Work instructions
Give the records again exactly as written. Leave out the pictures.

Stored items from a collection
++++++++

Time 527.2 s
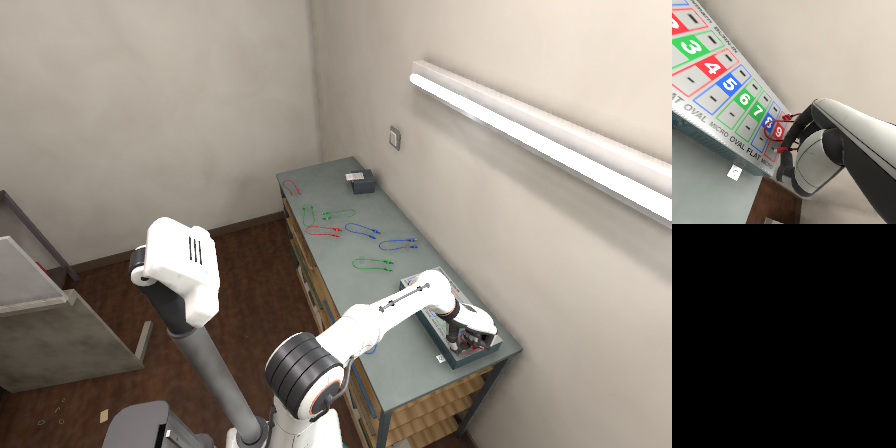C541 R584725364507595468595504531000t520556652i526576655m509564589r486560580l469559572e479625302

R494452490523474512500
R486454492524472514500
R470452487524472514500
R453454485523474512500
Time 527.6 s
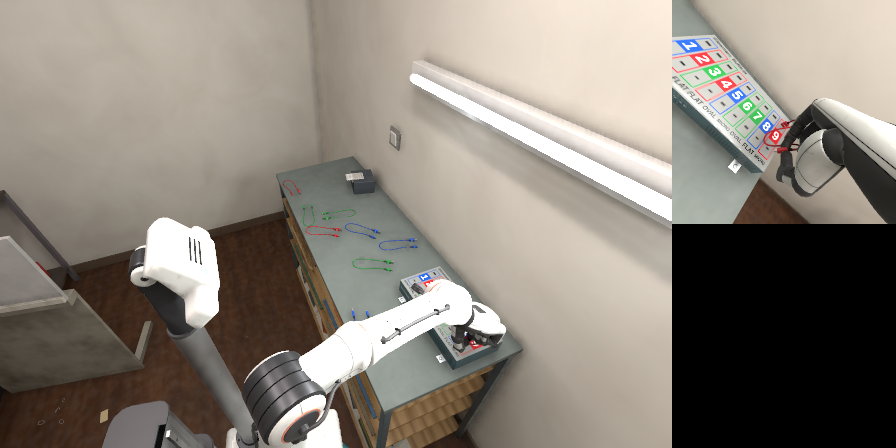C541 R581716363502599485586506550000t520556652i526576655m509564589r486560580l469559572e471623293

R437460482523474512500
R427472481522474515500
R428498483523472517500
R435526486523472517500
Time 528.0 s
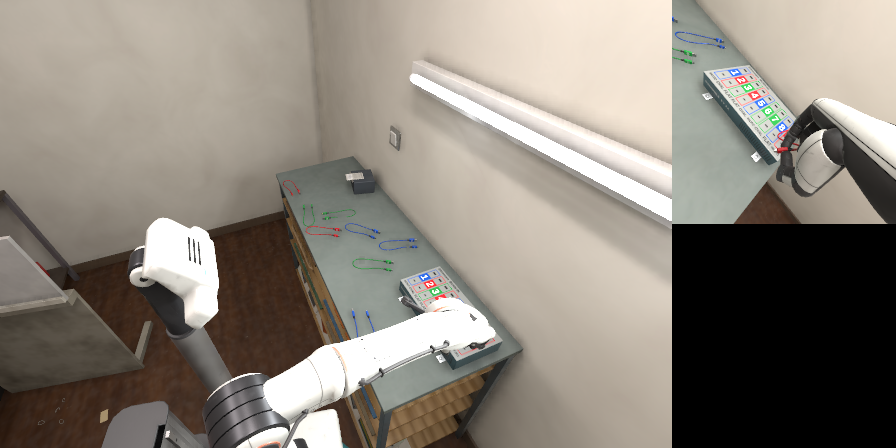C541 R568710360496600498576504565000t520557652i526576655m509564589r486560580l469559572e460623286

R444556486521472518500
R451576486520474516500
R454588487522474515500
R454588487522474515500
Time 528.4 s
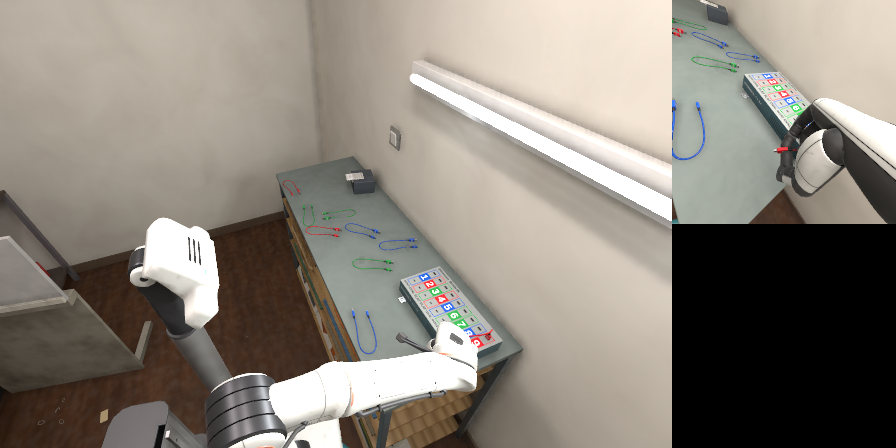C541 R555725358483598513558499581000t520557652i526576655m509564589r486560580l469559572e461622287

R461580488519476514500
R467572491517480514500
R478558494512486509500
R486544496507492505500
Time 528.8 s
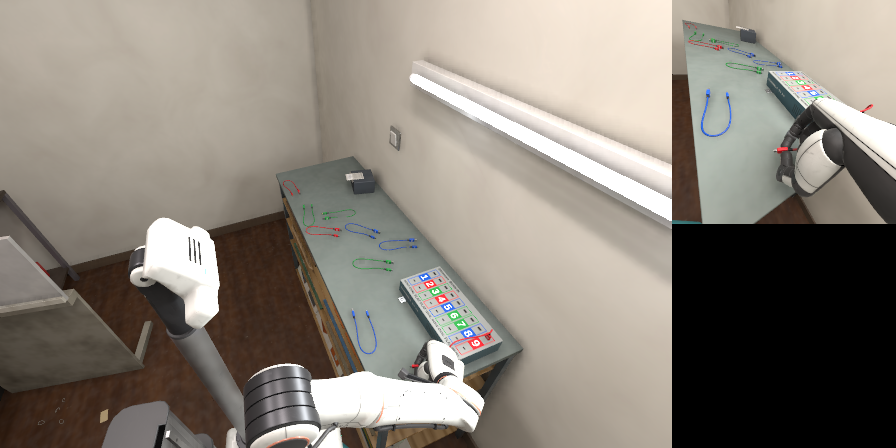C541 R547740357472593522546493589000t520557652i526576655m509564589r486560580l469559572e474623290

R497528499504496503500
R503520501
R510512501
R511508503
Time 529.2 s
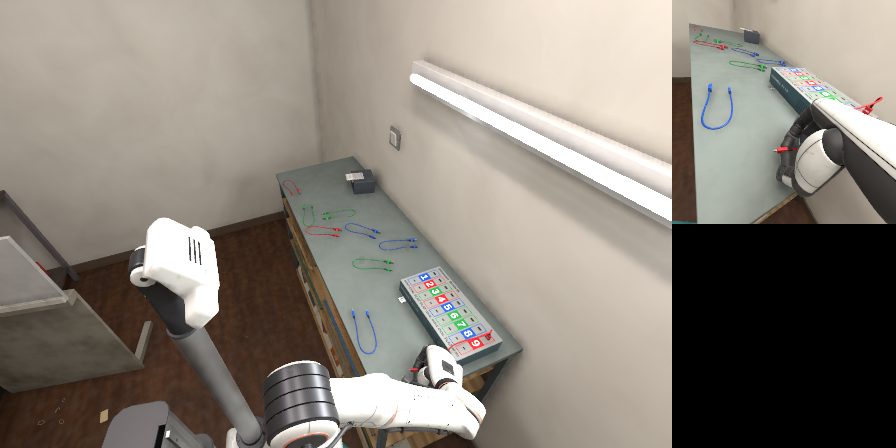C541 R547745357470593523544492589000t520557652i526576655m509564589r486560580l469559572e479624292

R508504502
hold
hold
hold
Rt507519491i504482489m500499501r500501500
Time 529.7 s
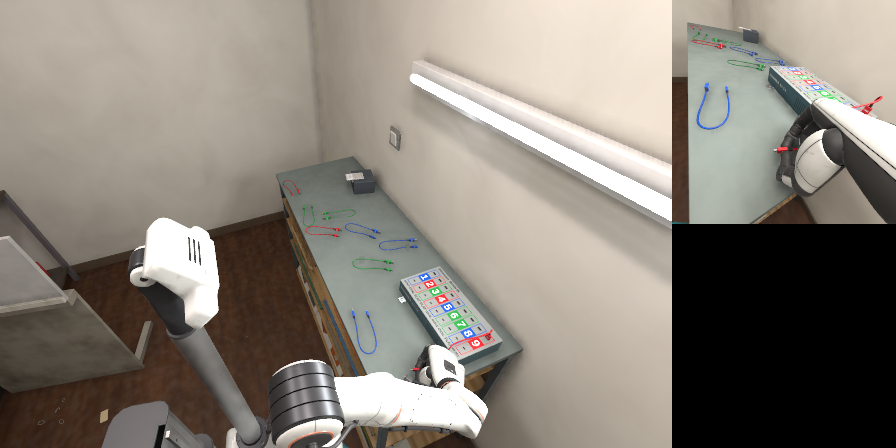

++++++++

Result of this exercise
Time 527.2 s
C541 R584725364507595468595504531000t520556652i526576655m509564589r486560580l469559572e479625302

R494452490523474512500
R486454492524472514500
R470452487524472514500
R453454485523474512500
Time 527.6 s
C541 R581716363502599485586506550000t520556652i526576655m509564589r486560580l469559572e471623293

R437460482523474512500
R427472481522474515500
R428498483523472517500
R435526486523472517500
Time 528.0 s
C541 R568710360496600498576504565000t520557652i526576655m509564589r486560580l469559572e460623286

R444556486521472518500
R451576486520474516500
R454588487522474515500
R454588487522474515500
Time 528.4 s
C541 R555725358483598513558499581000t520557652i526576655m509564589r486560580l469559572e461622287

R461580488519476514500
R467572491517480514500
R478558494512486509500
R486544496507492505500
Time 528.8 s
C541 R547740357472593522546493589000t520557652i526576655m509564589r486560580l469559572e474623290

R497528499504496503500
R503520501
R510512501
R511508503
Time 529.2 s
C541 R547745357470593523544492589000t520557652i526576655m509564589r486560580l469559572e479624292

R508504502
hold
hold
hold
Rt507519491i504482489m500499501r500501500
Time 529.7 s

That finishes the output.